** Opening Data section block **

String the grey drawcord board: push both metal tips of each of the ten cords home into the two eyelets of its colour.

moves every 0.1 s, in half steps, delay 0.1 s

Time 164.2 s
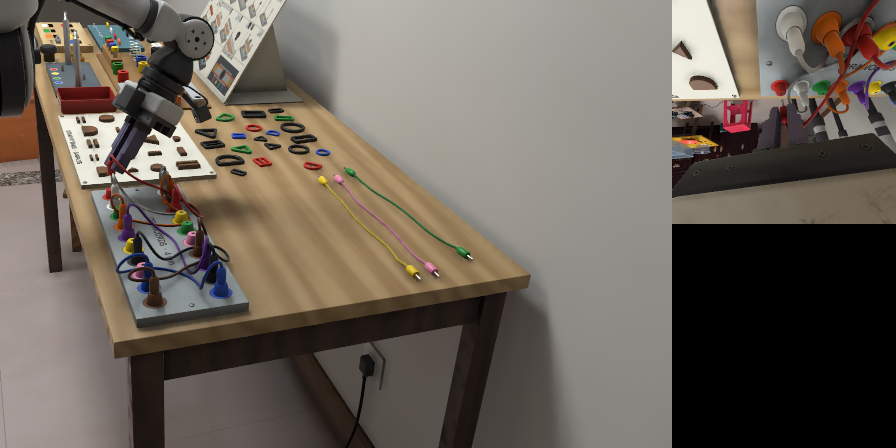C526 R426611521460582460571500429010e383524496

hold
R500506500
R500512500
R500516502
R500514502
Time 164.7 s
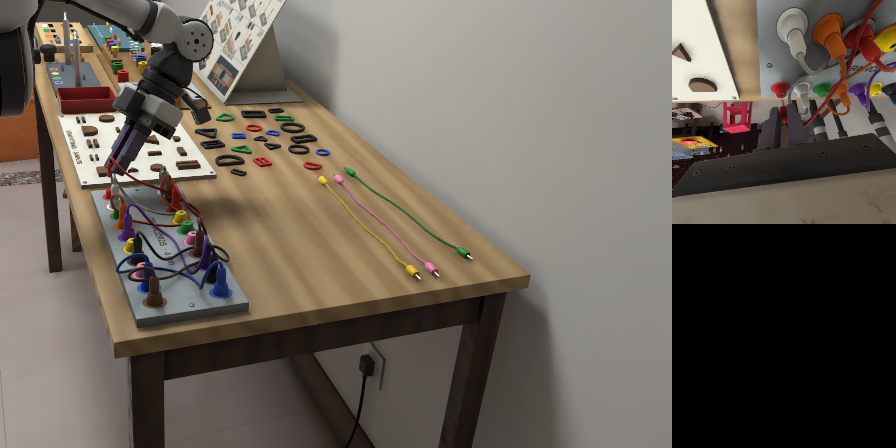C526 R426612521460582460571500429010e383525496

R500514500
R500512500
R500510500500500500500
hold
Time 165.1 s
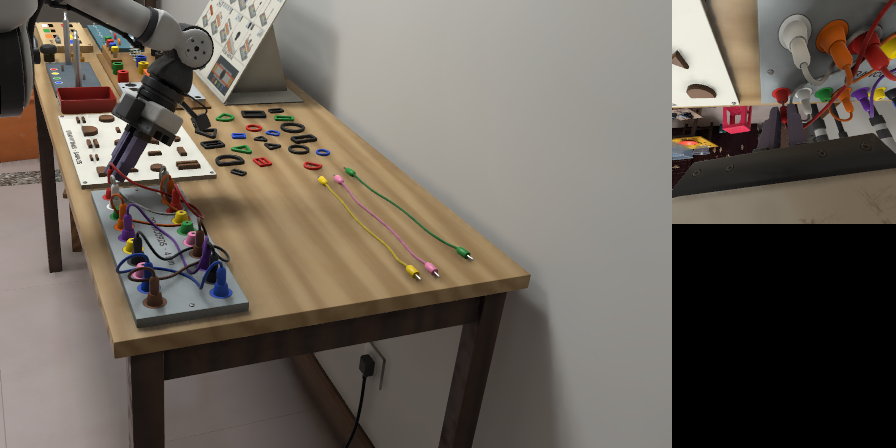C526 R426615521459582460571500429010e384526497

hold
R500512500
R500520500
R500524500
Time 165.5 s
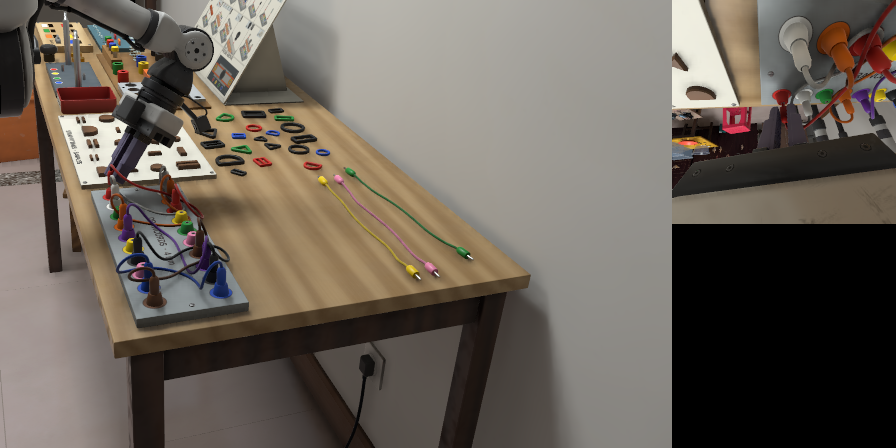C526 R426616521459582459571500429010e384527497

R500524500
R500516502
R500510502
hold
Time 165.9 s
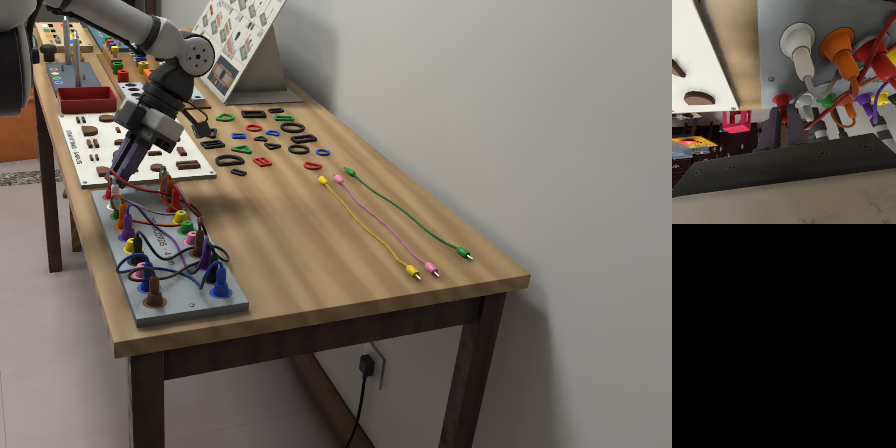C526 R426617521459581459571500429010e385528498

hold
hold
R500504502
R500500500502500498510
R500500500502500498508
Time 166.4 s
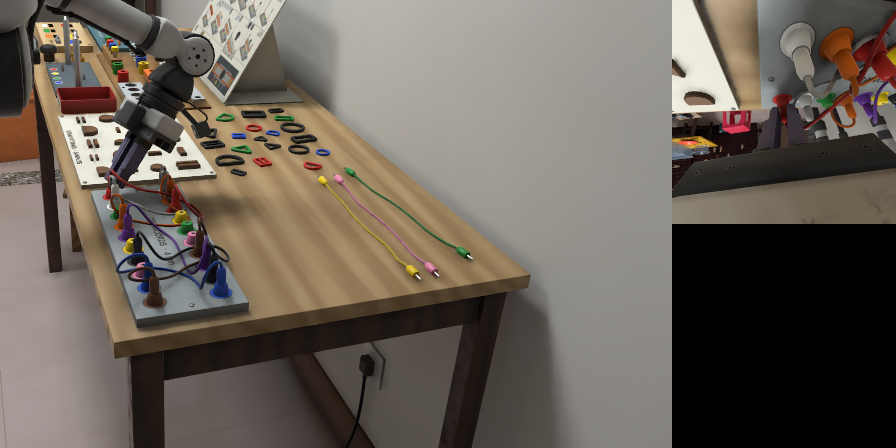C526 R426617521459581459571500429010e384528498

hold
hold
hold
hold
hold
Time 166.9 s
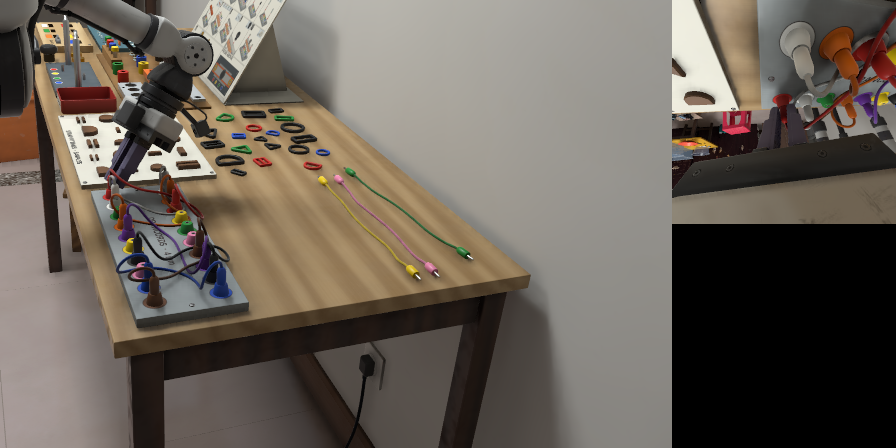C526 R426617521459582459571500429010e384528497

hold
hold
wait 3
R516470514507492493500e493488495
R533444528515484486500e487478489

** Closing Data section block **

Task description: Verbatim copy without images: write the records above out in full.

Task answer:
String the grey drawcord board: push both metal tips of each of the ten cords home into the two eyelets of its colour.

moves every 0.1 s, in half steps, delay 0.1 s

Time 164.2 s
C526 R426611521460582460571500429010e383524496

hold
R500506500
R500512500
R500516502
R500514502
Time 164.7 s
C526 R426612521460582460571500429010e383525496

R500514500
R500512500
R500510500500500500500
hold
Time 165.1 s
C526 R426615521459582460571500429010e384526497

hold
R500512500
R500520500
R500524500
Time 165.5 s
C526 R426616521459582459571500429010e384527497

R500524500
R500516502
R500510502
hold
Time 165.9 s
C526 R426617521459581459571500429010e385528498

hold
hold
R500504502
R500500500502500498510
R500500500502500498508
Time 166.4 s
C526 R426617521459581459571500429010e384528498

hold
hold
hold
hold
hold
Time 166.9 s
C526 R426617521459582459571500429010e384528497

hold
hold
wait 3
R516470514507492493500e493488495
R533444528515484486500e487478489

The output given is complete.